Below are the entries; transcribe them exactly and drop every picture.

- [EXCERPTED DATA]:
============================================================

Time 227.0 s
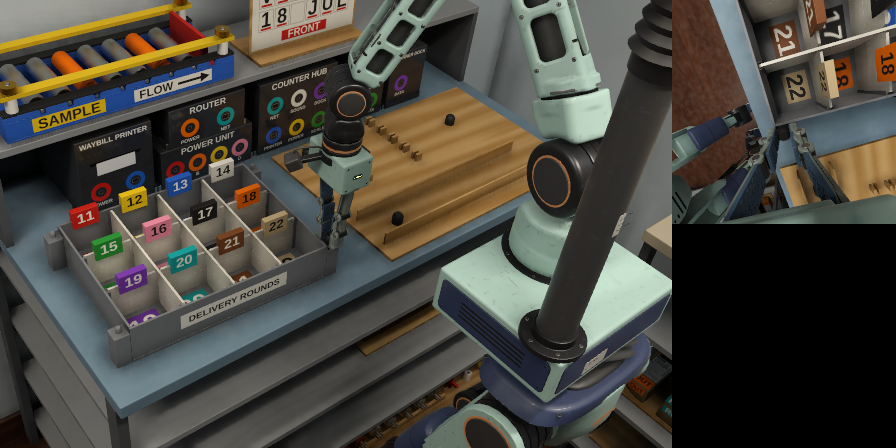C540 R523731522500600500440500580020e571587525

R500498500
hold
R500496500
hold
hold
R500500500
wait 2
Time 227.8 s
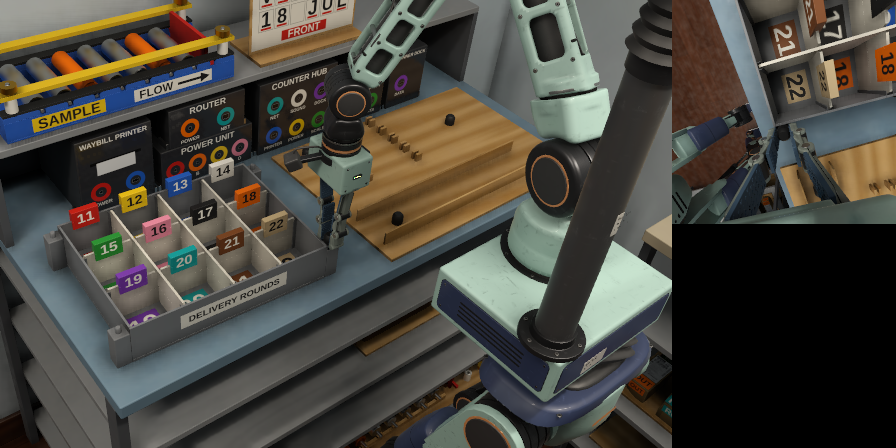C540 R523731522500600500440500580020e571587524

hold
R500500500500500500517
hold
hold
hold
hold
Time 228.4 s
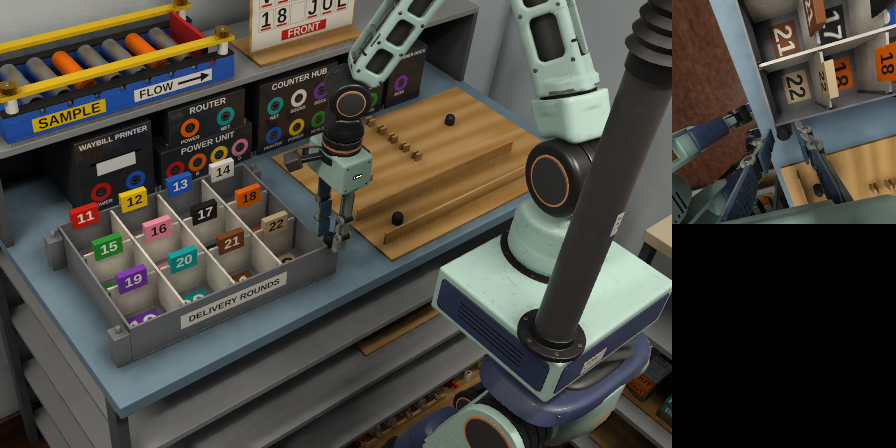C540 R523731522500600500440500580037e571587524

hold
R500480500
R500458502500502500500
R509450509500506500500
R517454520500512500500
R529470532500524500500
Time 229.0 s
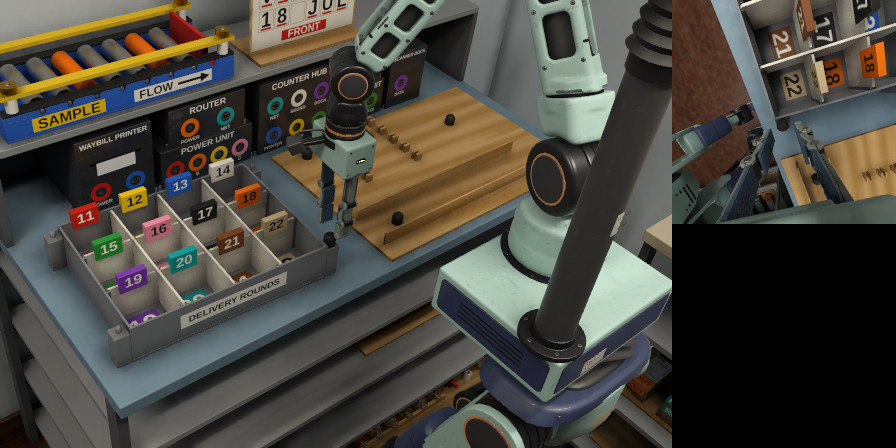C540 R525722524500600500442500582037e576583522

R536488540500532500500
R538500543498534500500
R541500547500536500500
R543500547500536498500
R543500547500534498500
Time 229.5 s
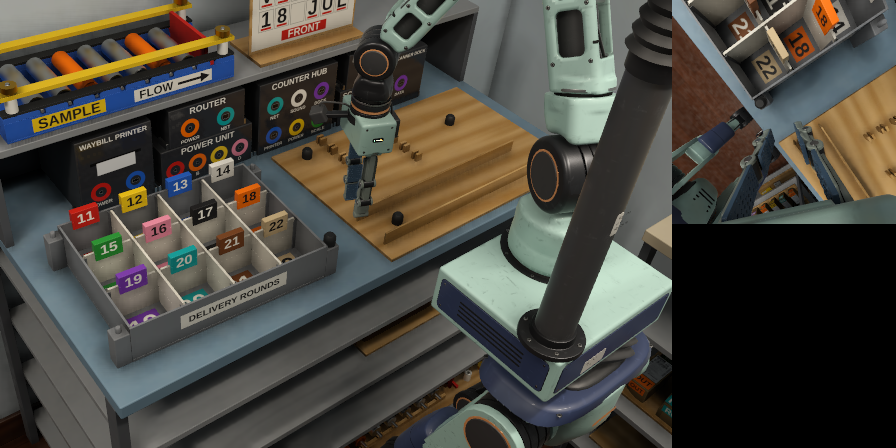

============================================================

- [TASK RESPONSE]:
Time 227.0 s
C540 R523731522500600500440500580020e571587525

R500498500
hold
R500496500
hold
hold
R500500500
wait 2
Time 227.8 s
C540 R523731522500600500440500580020e571587524

hold
R500500500500500500517
hold
hold
hold
hold
Time 228.4 s
C540 R523731522500600500440500580037e571587524

hold
R500480500
R500458502500502500500
R509450509500506500500
R517454520500512500500
R529470532500524500500
Time 229.0 s
C540 R525722524500600500442500582037e576583522

R536488540500532500500
R538500543498534500500
R541500547500536500500
R543500547500536498500
R543500547500534498500
Time 229.5 s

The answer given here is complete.